Overloading is based on the parameter types rather than the parameter names. You cannot have overloaded functions which have parameter lists with identical types.
I think you have a couple of misconceptions. The most obvious is that the names of the parameters matter... they don't, as far as the compiler is concerned those two function declarations declare a single function that takes 6 integers (consider, if they were different, what would DoSomething( 1, 2, 3, 4, 5, 6 ) do?)
The second misconception is that an object creation necessarily means an allocation. In the code you presented: DoSomething( Object1(x,y,z), Object2(t,y,u) ) there are two objects but not a single dynamic allocation (unless you do them inside Object1 or Object2 constructors).
Overall you should write code that is readable, and only if that proves to be slow, then profile and try to optimize the bottlenecks.
I'm afraid you'll have to find some other route. The compiler ignores any names you give to parameters in a function declaration, so as far as it cares, what you have is:
DoSomething(int, int, int, int, int, int);
DoSomething(int, int, int, int, int, int);
Since there's no difference between these, you aren't declaring two overloaded functions at all -- you're just declaring the same function twice. Attempting to define two functions with that identical signature then violates the one-definition rule.
Edit: Oh, I suppose I should add that without a return type, those aren't allowable function declarations either (not that it's related to the question at hand, but just in case somebody decides to get pedantic about it -- though I can hardly imagine a C++ programmer doing anything like that).
You can avoid unneeded copies by having Object1 and Object2 expose the underlying storage ints
struct Object1 {
...
int x;
int y;
...
}
//<--- passed by reference, no copy happens --->
DoSomething( const Object1& o1, const Object2& o2 )
{
int somethingUseful = o1.x * o2.w - o1.y * o2.z;
}
Please elaborate if you still feel there are copies happening with this approach that are not really needed.
You cannot even define two identical functions in C++, so asking how the compiler can differentiate between the two if hypothetically they did exist is pointless.
Then you seem to be asking how to pass objects in without requiring additional allocations. That is done with const references, but even worrying about this seems premature given that you haven't even got your program's structure solidified yet. Write your program first, then and only then optimise if it is needed.

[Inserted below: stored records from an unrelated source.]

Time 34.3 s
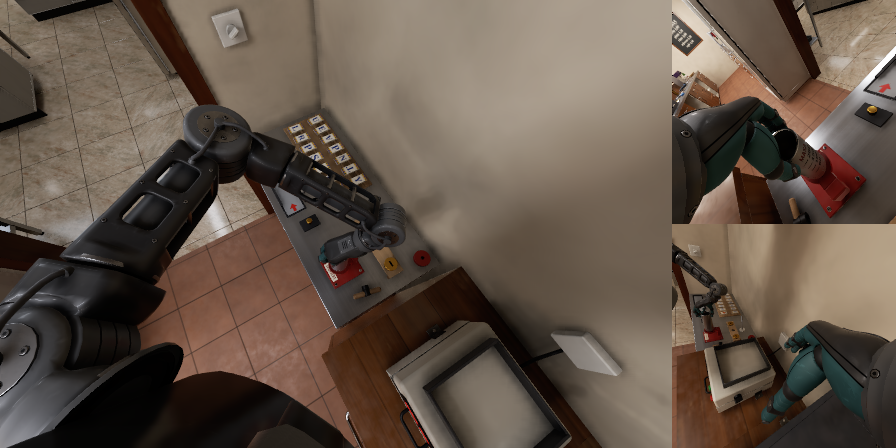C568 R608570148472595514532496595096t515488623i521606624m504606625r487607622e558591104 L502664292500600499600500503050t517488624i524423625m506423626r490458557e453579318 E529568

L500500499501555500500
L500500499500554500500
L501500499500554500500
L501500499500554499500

Premature optimisation is the root of all evil.
Related
I am starting to come to grips with const in terms of a reference parameter. The way I see it is that a constant reference parameter basically sets the parameter in question to the original memory space that calls the function into question. And since it is const, the value in itself cannot change.

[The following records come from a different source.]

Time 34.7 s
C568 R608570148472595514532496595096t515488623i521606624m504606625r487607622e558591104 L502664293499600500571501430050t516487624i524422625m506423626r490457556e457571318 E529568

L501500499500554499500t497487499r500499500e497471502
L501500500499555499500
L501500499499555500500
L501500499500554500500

I have found a solution with regards to a code that delivers matrix multiplication A=BC:
vector<vector<double> > mult(const vector<vector<double> >& B, const vector<vector<double> >& C)
{ ...;
return A;
}
int main()
{
vector<vector<double> > B, C;
cout << mult(B,C) << endl;
return 0;
}
I agree with the structure of the code but I am confused about the neccessity of "const" and "&". Surely the code would be exactly the same if I excluded both from the above? For "&" one could perhaps that we use less memory space by not creating an extra space for the parameters of "mult". But the use of const seems unnecessary to me.
The '&' prevents the copy constructor from being called, i.e., prevents a duplicate copy being made. It is more efficient this way because you avoid the constructor on the invocation and the destructor on the exit.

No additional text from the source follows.